Each cell corresponds to a level of the CLASS=
variable (Process). By default, the cells are arranged from top to bottom in alphabetical order of the formatted values of Process, and the key cell is the top cell. The main difference in the two cells is a decrease in contamination when Process B is
used.
The NOCURVE option suppresses the cumulative percentage curve, along with the cumulative percentage axis.
Day
The following statements specify Day as a classification variable:
title 'Pareto Analysis by Day';
proc pareto data=Failure4;
vbar Cause / class = Day
freq = Counts
last = 'Miscellaneous'
scale = count
catleglabel = 'Failure Causes:'
odstitle = title
nrows = 1
ncols = 5
freqref = 5 10 15 20
nocatlabel
nocurve
nlegend;
run;
The NROWS= and NCOLS= options display the cells in a side-by-side arrangement. The FREQREF= option adds reference lines perpendicular to the frequency axis. The NOCATLABEL option suppresses the category axis labels, and the CATLEGLABEL= option incorporates that information into the category legend label. The chart is displayed in Output 15.2.3.

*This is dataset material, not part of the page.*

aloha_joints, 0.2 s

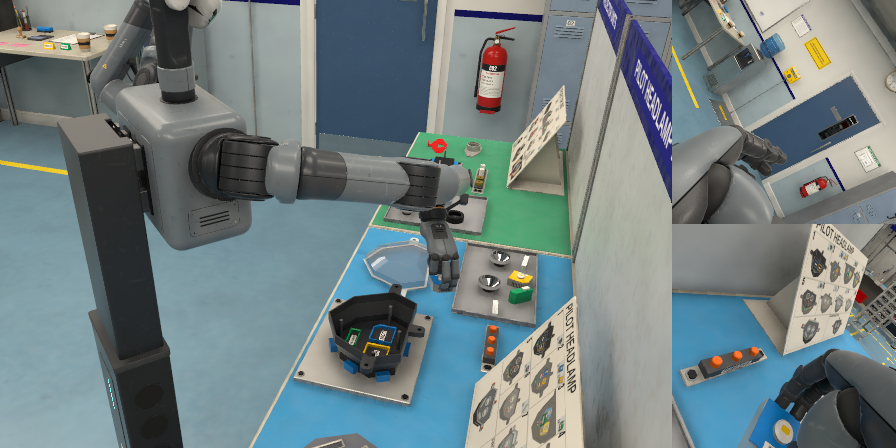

Output 15.2.3: One-Way Comparative Pareto Analysis with CLASS=Day

By default, the key cell is the leftmost cell. There were no failures due to metallization starting on March 3 (in fact, process controls to reduce this problem were introduced on this day).
Process and Day
The following statements specify both Process and Day as CLASS= variables to create a two-way comparative Pareto chart:
title 'Pareto Analysis by Process and Day';
proc pareto data=Failure4;
vbar Cause / class = ( Process Day )
freq = Counts
nrows = 2
ncols = 5
last = 'Miscellaneous'
scale = count
catleglabel = 'Failure Causes:'
odstitle = title
nocatlabel
nocurve
nlegend;
run;
The chart is displayed in Output 15.2.4.
Output 15.2.4: Two-Way Comparative Pareto Analysis for Process and Day

The cells are arranged in a matrix whose rows correspond to levels of the first CLASS= variable (Process) and whose columns correspond to levels of the second CLASS= variable (Day). The dimensions of the matrix are specified in the NROWS= and NCOLS= options. The key cell is in the upper left corner.
The chart reveals continuous improvement when Process B is used.